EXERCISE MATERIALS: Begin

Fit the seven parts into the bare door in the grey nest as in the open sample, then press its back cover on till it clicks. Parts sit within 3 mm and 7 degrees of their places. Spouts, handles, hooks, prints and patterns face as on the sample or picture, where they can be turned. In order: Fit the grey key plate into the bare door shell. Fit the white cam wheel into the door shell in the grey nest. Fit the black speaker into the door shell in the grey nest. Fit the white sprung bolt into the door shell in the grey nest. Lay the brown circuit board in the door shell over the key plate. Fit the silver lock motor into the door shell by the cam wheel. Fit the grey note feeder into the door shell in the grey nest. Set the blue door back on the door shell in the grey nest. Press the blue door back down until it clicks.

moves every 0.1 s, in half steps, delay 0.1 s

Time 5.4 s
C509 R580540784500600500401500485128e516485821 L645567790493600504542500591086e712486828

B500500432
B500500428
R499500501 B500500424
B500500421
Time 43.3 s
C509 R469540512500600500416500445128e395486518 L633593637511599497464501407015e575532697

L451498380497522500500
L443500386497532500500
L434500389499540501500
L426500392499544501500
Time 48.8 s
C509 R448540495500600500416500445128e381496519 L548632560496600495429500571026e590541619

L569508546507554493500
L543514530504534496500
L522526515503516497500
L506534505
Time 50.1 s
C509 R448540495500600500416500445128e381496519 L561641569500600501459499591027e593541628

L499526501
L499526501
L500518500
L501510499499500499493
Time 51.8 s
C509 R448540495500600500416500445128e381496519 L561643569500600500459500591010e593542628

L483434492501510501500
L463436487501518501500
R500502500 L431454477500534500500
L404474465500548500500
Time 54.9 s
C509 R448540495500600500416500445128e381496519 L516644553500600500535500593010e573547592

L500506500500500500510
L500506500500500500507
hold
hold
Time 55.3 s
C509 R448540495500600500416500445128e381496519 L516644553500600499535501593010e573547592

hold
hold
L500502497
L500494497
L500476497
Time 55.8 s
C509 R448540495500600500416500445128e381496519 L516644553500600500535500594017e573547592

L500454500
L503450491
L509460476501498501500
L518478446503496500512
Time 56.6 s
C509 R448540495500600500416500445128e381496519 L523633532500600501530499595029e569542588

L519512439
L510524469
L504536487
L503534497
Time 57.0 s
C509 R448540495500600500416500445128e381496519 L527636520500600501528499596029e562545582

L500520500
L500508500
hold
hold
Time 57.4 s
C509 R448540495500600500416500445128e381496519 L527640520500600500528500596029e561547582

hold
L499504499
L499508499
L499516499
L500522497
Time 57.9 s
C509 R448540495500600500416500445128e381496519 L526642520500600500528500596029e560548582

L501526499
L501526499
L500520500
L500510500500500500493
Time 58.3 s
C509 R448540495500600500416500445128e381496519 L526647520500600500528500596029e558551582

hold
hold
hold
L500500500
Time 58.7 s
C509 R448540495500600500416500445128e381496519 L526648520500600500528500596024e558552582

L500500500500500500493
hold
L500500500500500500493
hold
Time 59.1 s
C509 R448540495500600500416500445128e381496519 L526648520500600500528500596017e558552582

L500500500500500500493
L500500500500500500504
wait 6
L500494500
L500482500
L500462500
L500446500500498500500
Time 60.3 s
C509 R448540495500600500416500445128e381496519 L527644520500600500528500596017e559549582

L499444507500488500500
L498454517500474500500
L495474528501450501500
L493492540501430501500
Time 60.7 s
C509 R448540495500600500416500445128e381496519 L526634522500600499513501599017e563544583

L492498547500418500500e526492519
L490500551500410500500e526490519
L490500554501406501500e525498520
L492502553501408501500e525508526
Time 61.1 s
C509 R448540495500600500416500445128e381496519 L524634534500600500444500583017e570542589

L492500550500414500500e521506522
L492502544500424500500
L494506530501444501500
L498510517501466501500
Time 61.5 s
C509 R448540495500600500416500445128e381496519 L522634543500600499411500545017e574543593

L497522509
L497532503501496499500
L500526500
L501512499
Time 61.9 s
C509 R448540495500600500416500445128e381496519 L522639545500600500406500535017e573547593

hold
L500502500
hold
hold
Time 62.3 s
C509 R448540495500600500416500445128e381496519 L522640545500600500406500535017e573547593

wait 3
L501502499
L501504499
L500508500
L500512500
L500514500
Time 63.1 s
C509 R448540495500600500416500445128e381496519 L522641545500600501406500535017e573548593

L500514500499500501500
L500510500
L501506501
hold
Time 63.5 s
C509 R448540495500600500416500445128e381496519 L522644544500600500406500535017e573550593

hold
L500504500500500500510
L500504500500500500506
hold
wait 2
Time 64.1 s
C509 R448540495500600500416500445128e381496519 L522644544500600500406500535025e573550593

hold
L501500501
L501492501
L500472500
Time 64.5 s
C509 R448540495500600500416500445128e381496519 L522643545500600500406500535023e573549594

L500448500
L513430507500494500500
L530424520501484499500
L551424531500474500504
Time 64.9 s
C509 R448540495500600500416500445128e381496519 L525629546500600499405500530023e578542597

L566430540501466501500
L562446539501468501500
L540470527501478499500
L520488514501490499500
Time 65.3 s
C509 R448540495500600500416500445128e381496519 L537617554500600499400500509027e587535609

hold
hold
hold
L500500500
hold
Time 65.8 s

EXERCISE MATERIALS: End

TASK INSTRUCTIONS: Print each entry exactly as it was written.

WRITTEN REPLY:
Fit the seven parts into the bare door in the grey nest as in the open sample, then press its back cover on till it clicks. Parts sit within 3 mm and 7 degrees of their places. Spouts, handles, hooks, prints and patterns face as on the sample or picture, where they can be turned. In order: Fit the grey key plate into the bare door shell. Fit the white cam wheel into the door shell in the grey nest. Fit the black speaker into the door shell in the grey nest. Fit the white sprung bolt into the door shell in the grey nest. Lay the brown circuit board in the door shell over the key plate. Fit the silver lock motor into the door shell by the cam wheel. Fit the grey note feeder into the door shell in the grey nest. Set the blue door back on the door shell in the grey nest. Press the blue door back down until it clicks.

moves every 0.1 s, in half steps, delay 0.1 s

Time 5.4 s
C509 R580540784500600500401500485128e516485821 L645567790493600504542500591086e712486828

B500500432
B500500428
R499500501 B500500424
B500500421
Time 43.3 s
C509 R469540512500600500416500445128e395486518 L633593637511599497464501407015e575532697

L451498380497522500500
L443500386497532500500
L434500389499540501500
L426500392499544501500
Time 48.8 s
C509 R448540495500600500416500445128e381496519 L548632560496600495429500571026e590541619

L569508546507554493500
L543514530504534496500
L522526515503516497500
L506534505
Time 50.1 s
C509 R448540495500600500416500445128e381496519 L561641569500600501459499591027e593541628

L499526501
L499526501
L500518500
L501510499499500499493
Time 51.8 s
C509 R448540495500600500416500445128e381496519 L561643569500600500459500591010e593542628

L483434492501510501500
L463436487501518501500
R500502500 L431454477500534500500
L404474465500548500500
Time 54.9 s
C509 R448540495500600500416500445128e381496519 L516644553500600500535500593010e573547592

L500506500500500500510
L500506500500500500507
hold
hold
Time 55.3 s
C509 R448540495500600500416500445128e381496519 L516644553500600499535501593010e573547592

hold
hold
L500502497
L500494497
L500476497
Time 55.8 s
C509 R448540495500600500416500445128e381496519 L516644553500600500535500594017e573547592

L500454500
L503450491
L509460476501498501500
L518478446503496500512
Time 56.6 s
C509 R448540495500600500416500445128e381496519 L523633532500600501530499595029e569542588

L519512439
L510524469
L504536487
L503534497
Time 57.0 s
C509 R448540495500600500416500445128e381496519 L527636520500600501528499596029e562545582

L500520500
L500508500
hold
hold
Time 57.4 s
C509 R448540495500600500416500445128e381496519 L527640520500600500528500596029e561547582

hold
L499504499
L499508499
L499516499
L500522497
Time 57.9 s
C509 R448540495500600500416500445128e381496519 L526642520500600500528500596029e560548582

L501526499
L501526499
L500520500
L500510500500500500493
Time 58.3 s
C509 R448540495500600500416500445128e381496519 L526647520500600500528500596029e558551582

hold
hold
hold
L500500500
Time 58.7 s
C509 R448540495500600500416500445128e381496519 L526648520500600500528500596024e558552582

L500500500500500500493
hold
L500500500500500500493
hold
Time 59.1 s
C509 R448540495500600500416500445128e381496519 L526648520500600500528500596017e558552582

L500500500500500500493
L500500500500500500504
wait 6
L500494500
L500482500
L500462500
L500446500500498500500
Time 60.3 s
C509 R448540495500600500416500445128e381496519 L527644520500600500528500596017e559549582

L499444507500488500500
L498454517500474500500
L495474528501450501500
L493492540501430501500
Time 60.7 s
C509 R448540495500600500416500445128e381496519 L526634522500600499513501599017e563544583

L492498547500418500500e526492519
L490500551500410500500e526490519
L490500554501406501500e525498520
L492502553501408501500e525508526
Time 61.1 s
C509 R448540495500600500416500445128e381496519 L524634534500600500444500583017e570542589

L492500550500414500500e521506522
L492502544500424500500
L494506530501444501500
L498510517501466501500
Time 61.5 s
C509 R448540495500600500416500445128e381496519 L522634543500600499411500545017e574543593

L497522509
L497532503501496499500
L500526500
L501512499
Time 61.9 s
C509 R448540495500600500416500445128e381496519 L522639545500600500406500535017e573547593

hold
L500502500
hold
hold
Time 62.3 s
C509 R448540495500600500416500445128e381496519 L522640545500600500406500535017e573547593

wait 3
L501502499
L501504499
L500508500
L500512500
L500514500
Time 63.1 s
C509 R448540495500600500416500445128e381496519 L522641545500600501406500535017e573548593

L500514500499500501500
L500510500
L501506501
hold
Time 63.5 s
C509 R448540495500600500416500445128e381496519 L522644544500600500406500535017e573550593

hold
L500504500500500500510
L500504500500500500506
hold
wait 2
Time 64.1 s
C509 R448540495500600500416500445128e381496519 L522644544500600500406500535025e573550593

hold
L501500501
L501492501
L500472500
Time 64.5 s
C509 R448540495500600500416500445128e381496519 L522643545500600500406500535023e573549594

L500448500
L513430507500494500500
L530424520501484499500
L551424531500474500504
Time 64.9 s
C509 R448540495500600500416500445128e381496519 L525629546500600499405500530023e578542597

L566430540501466501500
L562446539501468501500
L540470527501478499500
L520488514501490499500
Time 65.3 s
C509 R448540495500600500416500445128e381496519 L537617554500600499400500509027e587535609

hold
hold
hold
L500500500
hold
Time 65.8 s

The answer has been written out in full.